Let $$g$$ be a holomorphic function on $$\mathbb{D}\setminus\{0\}$$, and denote $$g_m(z)=g(z/m)$$ for each positive integer $$m$$. Suppose that $$\{g_m\}_{m=1}^{\infty}$$ has a subsequence $$\{g_{m_k}\}_{k=1}^{\infty}$$ which is uniformly bounded by 1 on the circle $$\{z;|z|=1/2\}$$, i.e., $$\max_{|z|=1/2}|g_{m_k}(z)|\leq 1\quad \text{for all k\geq 1}.$$ Show that $$g$$ can be extended to a holmorphic function on $$\mathbb{D}$$.

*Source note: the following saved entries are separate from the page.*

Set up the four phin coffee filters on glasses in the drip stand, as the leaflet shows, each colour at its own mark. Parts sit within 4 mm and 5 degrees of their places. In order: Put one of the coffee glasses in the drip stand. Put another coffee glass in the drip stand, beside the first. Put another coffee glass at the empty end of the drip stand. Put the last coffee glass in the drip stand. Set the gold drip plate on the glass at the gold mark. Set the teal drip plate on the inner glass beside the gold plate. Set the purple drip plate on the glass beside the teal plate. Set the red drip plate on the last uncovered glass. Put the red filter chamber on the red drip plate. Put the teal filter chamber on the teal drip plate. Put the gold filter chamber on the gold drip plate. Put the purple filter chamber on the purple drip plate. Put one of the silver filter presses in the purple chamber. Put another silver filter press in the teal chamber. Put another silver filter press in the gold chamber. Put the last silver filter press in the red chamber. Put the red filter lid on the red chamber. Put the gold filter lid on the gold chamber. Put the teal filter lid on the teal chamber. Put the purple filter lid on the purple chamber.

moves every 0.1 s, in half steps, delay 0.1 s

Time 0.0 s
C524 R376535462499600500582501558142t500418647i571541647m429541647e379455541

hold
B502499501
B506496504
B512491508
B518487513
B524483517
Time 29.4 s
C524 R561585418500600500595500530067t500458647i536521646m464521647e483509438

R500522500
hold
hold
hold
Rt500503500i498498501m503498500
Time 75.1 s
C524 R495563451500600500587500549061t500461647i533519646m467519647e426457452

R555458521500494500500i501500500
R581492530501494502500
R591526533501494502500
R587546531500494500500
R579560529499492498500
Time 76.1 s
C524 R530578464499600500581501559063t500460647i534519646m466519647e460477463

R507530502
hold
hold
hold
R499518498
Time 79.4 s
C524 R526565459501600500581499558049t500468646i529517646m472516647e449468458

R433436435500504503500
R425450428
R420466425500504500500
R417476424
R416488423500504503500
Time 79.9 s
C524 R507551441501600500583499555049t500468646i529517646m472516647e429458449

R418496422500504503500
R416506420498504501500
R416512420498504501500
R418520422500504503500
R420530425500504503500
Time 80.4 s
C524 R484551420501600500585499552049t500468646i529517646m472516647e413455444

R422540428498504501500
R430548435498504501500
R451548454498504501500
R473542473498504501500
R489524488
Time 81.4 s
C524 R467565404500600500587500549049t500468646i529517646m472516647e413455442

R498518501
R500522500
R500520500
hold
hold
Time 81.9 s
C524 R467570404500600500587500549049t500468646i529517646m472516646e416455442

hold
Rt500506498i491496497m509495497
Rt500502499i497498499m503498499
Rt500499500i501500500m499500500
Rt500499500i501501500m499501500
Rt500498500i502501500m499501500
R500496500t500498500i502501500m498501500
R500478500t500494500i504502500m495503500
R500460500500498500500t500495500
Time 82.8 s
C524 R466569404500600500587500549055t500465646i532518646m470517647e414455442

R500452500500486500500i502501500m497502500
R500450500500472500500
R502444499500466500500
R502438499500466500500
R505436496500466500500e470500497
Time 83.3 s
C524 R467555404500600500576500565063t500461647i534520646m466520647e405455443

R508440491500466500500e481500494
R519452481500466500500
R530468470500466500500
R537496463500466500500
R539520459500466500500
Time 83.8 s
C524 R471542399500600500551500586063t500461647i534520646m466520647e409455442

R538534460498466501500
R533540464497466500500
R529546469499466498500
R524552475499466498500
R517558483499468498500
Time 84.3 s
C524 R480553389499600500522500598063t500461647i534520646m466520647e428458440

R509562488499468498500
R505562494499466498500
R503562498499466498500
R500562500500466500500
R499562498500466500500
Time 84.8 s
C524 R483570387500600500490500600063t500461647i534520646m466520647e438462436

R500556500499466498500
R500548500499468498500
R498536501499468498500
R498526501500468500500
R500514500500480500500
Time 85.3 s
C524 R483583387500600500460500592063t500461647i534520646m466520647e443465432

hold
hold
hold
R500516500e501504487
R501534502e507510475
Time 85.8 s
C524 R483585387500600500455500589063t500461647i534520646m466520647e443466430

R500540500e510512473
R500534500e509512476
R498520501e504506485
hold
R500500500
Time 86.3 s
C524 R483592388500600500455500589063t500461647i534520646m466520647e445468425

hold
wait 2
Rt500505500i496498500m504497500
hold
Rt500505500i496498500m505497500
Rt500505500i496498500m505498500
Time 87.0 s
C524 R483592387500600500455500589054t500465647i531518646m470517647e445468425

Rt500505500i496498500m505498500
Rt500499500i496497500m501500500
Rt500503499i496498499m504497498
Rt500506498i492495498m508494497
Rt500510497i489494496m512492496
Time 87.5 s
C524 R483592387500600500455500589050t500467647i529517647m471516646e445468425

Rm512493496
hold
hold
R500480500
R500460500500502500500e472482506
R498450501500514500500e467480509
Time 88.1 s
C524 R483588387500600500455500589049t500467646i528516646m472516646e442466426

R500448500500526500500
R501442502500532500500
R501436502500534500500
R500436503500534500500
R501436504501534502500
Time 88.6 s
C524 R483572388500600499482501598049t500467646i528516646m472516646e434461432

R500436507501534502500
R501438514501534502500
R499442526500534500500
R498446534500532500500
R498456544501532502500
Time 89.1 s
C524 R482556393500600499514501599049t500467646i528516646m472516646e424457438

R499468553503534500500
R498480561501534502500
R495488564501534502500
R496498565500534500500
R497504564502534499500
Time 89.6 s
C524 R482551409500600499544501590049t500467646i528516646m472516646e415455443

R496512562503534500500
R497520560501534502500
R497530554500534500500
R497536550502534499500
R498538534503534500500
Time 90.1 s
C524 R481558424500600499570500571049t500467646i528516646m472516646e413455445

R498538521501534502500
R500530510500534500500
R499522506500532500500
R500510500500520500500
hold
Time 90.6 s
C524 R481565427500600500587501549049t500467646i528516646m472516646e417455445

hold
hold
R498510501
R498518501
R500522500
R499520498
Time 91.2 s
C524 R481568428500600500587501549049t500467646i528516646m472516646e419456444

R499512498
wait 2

It follows by Montel's Theorem that $$\mathcal{F}:=\{g_{m_k}\}_{k=1}^{\infty}$$ is a normal family of holomorphic functions. So there exists a subsequence $$\mathcal{F}_j:=\{g_{m_{k_j}}\}_{j=1}^{\infty}$$ that converges uniformly to a holomorphic $$h$$ on all compact subsets of the disc $$\{z;|z|\leq 1/2\}$$.

I'm not sure if this is the right direction.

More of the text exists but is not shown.